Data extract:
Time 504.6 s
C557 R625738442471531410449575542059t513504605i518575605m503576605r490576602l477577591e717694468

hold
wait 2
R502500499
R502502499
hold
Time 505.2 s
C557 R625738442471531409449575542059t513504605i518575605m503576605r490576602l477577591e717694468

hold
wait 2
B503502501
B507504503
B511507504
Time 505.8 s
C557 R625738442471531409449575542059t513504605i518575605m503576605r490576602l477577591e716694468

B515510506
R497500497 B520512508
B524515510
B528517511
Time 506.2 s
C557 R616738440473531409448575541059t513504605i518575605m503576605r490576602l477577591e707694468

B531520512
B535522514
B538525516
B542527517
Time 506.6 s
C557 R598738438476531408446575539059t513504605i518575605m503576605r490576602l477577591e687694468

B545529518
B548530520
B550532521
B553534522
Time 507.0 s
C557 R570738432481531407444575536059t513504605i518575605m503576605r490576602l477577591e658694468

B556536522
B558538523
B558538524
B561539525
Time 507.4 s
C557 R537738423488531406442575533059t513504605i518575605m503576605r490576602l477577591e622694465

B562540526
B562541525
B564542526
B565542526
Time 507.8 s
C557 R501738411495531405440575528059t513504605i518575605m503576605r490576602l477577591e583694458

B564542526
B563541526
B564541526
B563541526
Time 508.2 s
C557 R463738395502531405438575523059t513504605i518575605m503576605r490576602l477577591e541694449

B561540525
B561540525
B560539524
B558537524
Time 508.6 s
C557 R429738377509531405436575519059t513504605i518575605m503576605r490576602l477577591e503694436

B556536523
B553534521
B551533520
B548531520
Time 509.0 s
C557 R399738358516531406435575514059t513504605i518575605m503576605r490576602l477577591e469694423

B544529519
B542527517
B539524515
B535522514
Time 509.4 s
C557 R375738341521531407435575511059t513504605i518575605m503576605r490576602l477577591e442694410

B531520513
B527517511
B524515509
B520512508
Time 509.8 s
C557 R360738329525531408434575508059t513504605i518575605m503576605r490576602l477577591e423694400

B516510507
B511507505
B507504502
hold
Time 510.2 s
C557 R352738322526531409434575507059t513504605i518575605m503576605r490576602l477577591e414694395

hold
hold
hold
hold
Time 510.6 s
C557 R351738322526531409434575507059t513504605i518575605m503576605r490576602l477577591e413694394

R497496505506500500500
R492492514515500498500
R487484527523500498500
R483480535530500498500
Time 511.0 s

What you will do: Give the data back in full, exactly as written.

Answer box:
Time 504.6 s
C557 R625738442471531410449575542059t513504605i518575605m503576605r490576602l477577591e717694468

hold
wait 2
R502500499
R502502499
hold
Time 505.2 s
C557 R625738442471531409449575542059t513504605i518575605m503576605r490576602l477577591e717694468

hold
wait 2
B503502501
B507504503
B511507504
Time 505.8 s
C557 R625738442471531409449575542059t513504605i518575605m503576605r490576602l477577591e716694468

B515510506
R497500497 B520512508
B524515510
B528517511
Time 506.2 s
C557 R616738440473531409448575541059t513504605i518575605m503576605r490576602l477577591e707694468

B531520512
B535522514
B538525516
B542527517
Time 506.6 s
C557 R598738438476531408446575539059t513504605i518575605m503576605r490576602l477577591e687694468

B545529518
B548530520
B550532521
B553534522
Time 507.0 s
C557 R570738432481531407444575536059t513504605i518575605m503576605r490576602l477577591e658694468

B556536522
B558538523
B558538524
B561539525
Time 507.4 s
C557 R537738423488531406442575533059t513504605i518575605m503576605r490576602l477577591e622694465

B562540526
B562541525
B564542526
B565542526
Time 507.8 s
C557 R501738411495531405440575528059t513504605i518575605m503576605r490576602l477577591e583694458

B564542526
B563541526
B564541526
B563541526
Time 508.2 s
C557 R463738395502531405438575523059t513504605i518575605m503576605r490576602l477577591e541694449

B561540525
B561540525
B560539524
B558537524
Time 508.6 s
C557 R429738377509531405436575519059t513504605i518575605m503576605r490576602l477577591e503694436

B556536523
B553534521
B551533520
B548531520
Time 509.0 s
C557 R399738358516531406435575514059t513504605i518575605m503576605r490576602l477577591e469694423

B544529519
B542527517
B539524515
B535522514
Time 509.4 s
C557 R375738341521531407435575511059t513504605i518575605m503576605r490576602l477577591e442694410

B531520513
B527517511
B524515509
B520512508
Time 509.8 s
C557 R360738329525531408434575508059t513504605i518575605m503576605r490576602l477577591e423694400

B516510507
B511507505
B507504502
hold
Time 510.2 s
C557 R352738322526531409434575507059t513504605i518575605m503576605r490576602l477577591e414694395

hold
hold
hold
hold
Time 510.6 s
C557 R351738322526531409434575507059t513504605i518575605m503576605r490576602l477577591e413694394

R497496505506500500500
R492492514515500498500
R487484527523500498500
R483480535530500498500
Time 511.0 s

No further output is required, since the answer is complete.